Ghirlandaio's maidservants
Lots of them: why being drunk on words is an honourable state

Feeding the hunger

When someone asks me what I do, and I say I'm a writer, they're usually mildly interested. When we've established that I'm not a journalist but write novels, they're slightly taken aback and slightly impressed, and though of course that's slightly gratifying, I still find it more than slightly odd. The thing is, while I recognise that not everyone wants to or can sit down and write novels for as long as it takes to learn how to do it, telling stories is obviously as fundamental a part of human nature as bringing up children, or hunting and gathering, or searching for meaning beyond the visible. And while the novel is only one manifestation of that narrative nature, my writing (anyone's writing) is simply a rather strenuous effort at something that every storied creature needs done for them, and most do in some way.

According to Marriott, psychotherapists believe that 'narrative competence' is a hallmark of mental health: "If one can tell the 'story' of one's own life in a way that makes sense of one's fears and anxieties, this will in itself make life's difficulties seem less opaque and frightening." The novel is a form born out of the need to "make sense" of the reader's individual world, by spinning new narratives out of individual lives, because the Renaissance and its offspring, peace, print, Protestantism, and the scientific revolution, had altered the relationship God to individual humans.

Yes, 120,000 words of plausible invention takes a bit of inventing. And writers have to live and breathe craft and technique, whether we're applying it to an extraordinary opus far out along the cutting edge of literary experimentation, or the ferociously competitive commercial women's fiction market. That can make our conversations sound pretty arcane to others - as my cinematographer friend Sam Garwood puts it, "there are some things that focus-pullers want to talk about, that only other focus-pullers want to hear" - although a surprising number of readers like to eavesdrop on us. But while as writer or reader you may want a novel to help you peer into the abyss of death or the beyond-visible, or you may want a novel which makes you laugh and comforts you that you will find a long-term love, both novels are working, by definition, in the way people work. That's what novels do.

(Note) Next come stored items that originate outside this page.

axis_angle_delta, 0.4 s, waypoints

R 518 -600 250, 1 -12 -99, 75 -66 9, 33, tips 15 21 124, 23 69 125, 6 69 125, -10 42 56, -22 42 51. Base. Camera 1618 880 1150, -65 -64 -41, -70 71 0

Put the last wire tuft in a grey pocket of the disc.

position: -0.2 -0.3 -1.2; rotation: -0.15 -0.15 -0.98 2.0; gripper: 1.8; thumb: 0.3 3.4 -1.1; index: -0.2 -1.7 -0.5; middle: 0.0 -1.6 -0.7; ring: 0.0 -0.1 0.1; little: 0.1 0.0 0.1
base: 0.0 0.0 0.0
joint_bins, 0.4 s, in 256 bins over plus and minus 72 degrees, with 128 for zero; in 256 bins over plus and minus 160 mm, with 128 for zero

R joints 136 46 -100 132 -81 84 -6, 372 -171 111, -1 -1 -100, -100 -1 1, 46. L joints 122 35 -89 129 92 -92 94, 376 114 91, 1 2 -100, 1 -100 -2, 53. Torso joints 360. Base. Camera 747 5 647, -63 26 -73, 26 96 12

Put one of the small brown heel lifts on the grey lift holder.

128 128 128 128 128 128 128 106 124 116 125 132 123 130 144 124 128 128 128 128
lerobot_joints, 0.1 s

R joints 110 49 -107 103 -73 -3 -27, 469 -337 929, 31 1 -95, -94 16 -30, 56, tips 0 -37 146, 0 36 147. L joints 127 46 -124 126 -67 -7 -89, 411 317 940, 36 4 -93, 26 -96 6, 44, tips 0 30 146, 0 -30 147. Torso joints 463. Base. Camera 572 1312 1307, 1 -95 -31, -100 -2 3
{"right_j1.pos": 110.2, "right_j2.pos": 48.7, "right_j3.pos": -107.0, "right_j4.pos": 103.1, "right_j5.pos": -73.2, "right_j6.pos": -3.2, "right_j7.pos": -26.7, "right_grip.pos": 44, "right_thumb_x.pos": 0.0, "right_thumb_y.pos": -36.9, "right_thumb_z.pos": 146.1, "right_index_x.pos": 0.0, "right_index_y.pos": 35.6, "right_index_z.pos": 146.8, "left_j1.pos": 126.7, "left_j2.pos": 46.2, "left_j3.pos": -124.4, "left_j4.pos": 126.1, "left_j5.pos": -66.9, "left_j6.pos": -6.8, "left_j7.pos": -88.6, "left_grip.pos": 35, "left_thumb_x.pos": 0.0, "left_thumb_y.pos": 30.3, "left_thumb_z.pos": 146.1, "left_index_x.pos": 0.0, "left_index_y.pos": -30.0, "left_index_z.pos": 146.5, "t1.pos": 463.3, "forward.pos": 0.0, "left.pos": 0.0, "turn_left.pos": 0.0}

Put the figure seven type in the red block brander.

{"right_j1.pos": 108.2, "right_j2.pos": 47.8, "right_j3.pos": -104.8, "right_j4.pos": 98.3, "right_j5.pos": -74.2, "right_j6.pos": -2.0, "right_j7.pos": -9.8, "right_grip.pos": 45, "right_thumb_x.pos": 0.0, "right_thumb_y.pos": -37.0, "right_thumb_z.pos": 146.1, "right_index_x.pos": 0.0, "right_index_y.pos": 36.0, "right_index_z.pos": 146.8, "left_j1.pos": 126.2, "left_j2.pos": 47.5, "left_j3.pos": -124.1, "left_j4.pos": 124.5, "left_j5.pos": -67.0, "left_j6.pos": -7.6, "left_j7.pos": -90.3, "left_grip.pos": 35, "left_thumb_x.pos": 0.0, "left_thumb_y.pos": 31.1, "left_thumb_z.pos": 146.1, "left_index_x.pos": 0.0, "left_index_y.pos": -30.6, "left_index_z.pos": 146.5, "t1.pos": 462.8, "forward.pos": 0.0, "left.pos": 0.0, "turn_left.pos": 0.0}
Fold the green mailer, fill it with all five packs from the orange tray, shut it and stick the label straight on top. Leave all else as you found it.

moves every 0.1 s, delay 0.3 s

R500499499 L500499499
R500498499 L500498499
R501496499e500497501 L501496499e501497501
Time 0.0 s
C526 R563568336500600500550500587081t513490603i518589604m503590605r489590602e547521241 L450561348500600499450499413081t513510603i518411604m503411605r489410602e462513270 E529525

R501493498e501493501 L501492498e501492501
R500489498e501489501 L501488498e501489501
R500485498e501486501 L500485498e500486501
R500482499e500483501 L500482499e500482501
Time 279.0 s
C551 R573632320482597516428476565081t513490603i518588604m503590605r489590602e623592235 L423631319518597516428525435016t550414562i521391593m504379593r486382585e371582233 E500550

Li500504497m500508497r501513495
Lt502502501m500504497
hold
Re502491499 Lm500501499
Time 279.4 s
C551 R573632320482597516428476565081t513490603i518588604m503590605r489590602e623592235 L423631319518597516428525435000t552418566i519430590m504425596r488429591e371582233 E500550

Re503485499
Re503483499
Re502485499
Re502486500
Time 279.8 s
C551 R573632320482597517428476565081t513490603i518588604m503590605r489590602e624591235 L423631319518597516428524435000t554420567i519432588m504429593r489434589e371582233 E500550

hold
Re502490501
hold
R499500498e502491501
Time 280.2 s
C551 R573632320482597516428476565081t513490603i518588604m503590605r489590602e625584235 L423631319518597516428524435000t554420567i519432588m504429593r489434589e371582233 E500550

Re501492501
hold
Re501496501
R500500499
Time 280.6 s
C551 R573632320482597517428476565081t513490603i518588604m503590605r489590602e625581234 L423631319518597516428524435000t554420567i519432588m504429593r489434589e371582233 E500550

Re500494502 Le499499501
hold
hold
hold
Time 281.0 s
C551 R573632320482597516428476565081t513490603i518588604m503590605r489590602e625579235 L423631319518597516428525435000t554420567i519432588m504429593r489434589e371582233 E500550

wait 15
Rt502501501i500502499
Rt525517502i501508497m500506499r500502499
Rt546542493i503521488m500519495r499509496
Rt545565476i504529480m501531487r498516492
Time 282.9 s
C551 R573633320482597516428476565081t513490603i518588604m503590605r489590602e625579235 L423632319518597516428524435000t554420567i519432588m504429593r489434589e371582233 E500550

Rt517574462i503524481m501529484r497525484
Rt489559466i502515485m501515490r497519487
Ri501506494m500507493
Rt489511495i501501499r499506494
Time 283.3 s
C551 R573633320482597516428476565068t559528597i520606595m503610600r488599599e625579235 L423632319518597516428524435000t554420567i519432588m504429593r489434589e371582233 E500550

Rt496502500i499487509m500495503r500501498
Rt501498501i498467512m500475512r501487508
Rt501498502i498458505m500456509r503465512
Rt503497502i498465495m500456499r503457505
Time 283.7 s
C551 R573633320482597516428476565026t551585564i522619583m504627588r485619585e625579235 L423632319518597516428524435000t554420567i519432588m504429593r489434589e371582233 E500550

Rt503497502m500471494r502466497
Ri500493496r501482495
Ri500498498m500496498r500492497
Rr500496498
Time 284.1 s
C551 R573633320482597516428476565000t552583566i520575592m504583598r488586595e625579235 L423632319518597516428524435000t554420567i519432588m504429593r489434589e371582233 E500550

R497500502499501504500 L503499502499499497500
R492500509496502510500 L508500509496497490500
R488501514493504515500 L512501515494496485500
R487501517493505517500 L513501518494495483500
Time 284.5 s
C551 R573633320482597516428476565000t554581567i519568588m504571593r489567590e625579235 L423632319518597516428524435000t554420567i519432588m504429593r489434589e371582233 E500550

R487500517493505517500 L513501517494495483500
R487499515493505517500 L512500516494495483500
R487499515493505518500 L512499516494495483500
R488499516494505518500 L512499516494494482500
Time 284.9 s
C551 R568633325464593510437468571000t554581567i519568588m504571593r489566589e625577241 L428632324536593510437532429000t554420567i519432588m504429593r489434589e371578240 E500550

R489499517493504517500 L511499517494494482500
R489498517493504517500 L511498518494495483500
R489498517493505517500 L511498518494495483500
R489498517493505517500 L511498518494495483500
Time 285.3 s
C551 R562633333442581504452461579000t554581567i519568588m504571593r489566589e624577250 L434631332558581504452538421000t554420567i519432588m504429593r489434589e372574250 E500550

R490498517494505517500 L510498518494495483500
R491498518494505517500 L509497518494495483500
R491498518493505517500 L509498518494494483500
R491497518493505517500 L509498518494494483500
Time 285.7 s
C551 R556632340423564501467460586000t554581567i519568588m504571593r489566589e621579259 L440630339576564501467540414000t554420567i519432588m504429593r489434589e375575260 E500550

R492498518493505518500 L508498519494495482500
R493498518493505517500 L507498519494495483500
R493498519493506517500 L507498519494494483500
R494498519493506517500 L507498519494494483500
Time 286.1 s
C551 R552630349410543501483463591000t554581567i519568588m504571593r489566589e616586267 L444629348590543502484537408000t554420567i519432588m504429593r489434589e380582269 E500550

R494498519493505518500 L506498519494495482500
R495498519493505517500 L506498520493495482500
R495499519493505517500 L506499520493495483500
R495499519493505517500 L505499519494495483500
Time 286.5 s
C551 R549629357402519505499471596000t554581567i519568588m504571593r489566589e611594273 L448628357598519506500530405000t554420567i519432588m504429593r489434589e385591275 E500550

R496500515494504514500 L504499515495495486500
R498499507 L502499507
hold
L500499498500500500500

For example, it's not a coincidence that it's instability which must start a novel, as I was thinking about in Wake up and re-write - a potential husband arrives at Netherfield Hall, the Bond baddy steals plutonium from a government vault. That works on precisely the same part of the writer/reader's nature as the "making sense" part. Narrative competence isn't just about coming to terms with the past, just as psychotherapy isn't about contemplating your navel better, it's about working with your future better. Without getting into the bogs of evolutionary psychology, if you can make sense of the past, you'll be less surprised when the future jumps up and bites you, whether what jumps up is a sabre-toothed tiger or an appalling bout of procrastination, and you'll be better able to cope, and even learn and grow, when it does. So the desire - no, the urgent need - to resolve instability, which writers work with, isn't to resolve the past (which is also why readers usually need far less backstory than writers want to put in). It's that the writer first, and then the reader, wants to know, and tries to find out, and longs to be satisfied by, the ultimate resolution of the instability. That's what keeps the reader turning the pages: a hunger for sense-making, and the promise that by the end of the book we'll be fed.